JoVE Visualize is a tool created to match the last 5 years of PubMed publications to methods in JoVE's video library.

How does it work?

We use abstracts found on PubMed and match them to JoVE videos to create a list of 10 to 30 related methods videos.

Video X seems to be unrelated to Abstract Y...

In developing our video relationships, we compare around 5 million PubMed articles to our library of over 4,500 methods videos.
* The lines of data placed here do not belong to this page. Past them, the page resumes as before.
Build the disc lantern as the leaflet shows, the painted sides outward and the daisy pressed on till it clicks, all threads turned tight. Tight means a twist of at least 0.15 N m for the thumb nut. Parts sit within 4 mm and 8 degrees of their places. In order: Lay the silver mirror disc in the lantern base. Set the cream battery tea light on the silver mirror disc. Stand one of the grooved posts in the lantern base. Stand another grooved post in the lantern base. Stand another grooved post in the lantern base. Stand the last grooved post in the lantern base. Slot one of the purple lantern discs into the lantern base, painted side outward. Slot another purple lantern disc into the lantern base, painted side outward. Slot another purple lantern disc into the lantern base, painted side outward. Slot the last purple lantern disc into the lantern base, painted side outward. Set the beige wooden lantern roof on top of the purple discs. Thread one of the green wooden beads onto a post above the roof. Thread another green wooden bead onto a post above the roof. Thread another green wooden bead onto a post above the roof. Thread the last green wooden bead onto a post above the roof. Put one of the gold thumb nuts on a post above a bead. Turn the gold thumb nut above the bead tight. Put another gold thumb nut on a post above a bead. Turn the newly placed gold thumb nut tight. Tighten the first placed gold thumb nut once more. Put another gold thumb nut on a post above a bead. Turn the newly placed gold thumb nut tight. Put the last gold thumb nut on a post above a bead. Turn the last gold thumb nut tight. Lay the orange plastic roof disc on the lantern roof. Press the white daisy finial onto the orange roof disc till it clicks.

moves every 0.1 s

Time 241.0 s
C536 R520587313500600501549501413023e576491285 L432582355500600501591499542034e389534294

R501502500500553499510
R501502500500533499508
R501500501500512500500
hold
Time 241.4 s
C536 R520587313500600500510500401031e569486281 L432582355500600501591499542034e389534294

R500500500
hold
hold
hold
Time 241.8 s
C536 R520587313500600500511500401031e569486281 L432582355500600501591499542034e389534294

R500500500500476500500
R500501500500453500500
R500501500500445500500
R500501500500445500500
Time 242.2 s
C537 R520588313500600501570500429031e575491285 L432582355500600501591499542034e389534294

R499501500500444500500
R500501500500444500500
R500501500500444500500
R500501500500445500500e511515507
In some cases the language used in the PubMed abstracts makes matching that content to a JoVE video difficult. In other cases, there happens not to be any content in our video library that is relevant to the topic of a given abstract. In these cases, our algorithms are trying their best to display videos with relevant content, which can sometimes result in matched videos with only a slight relation.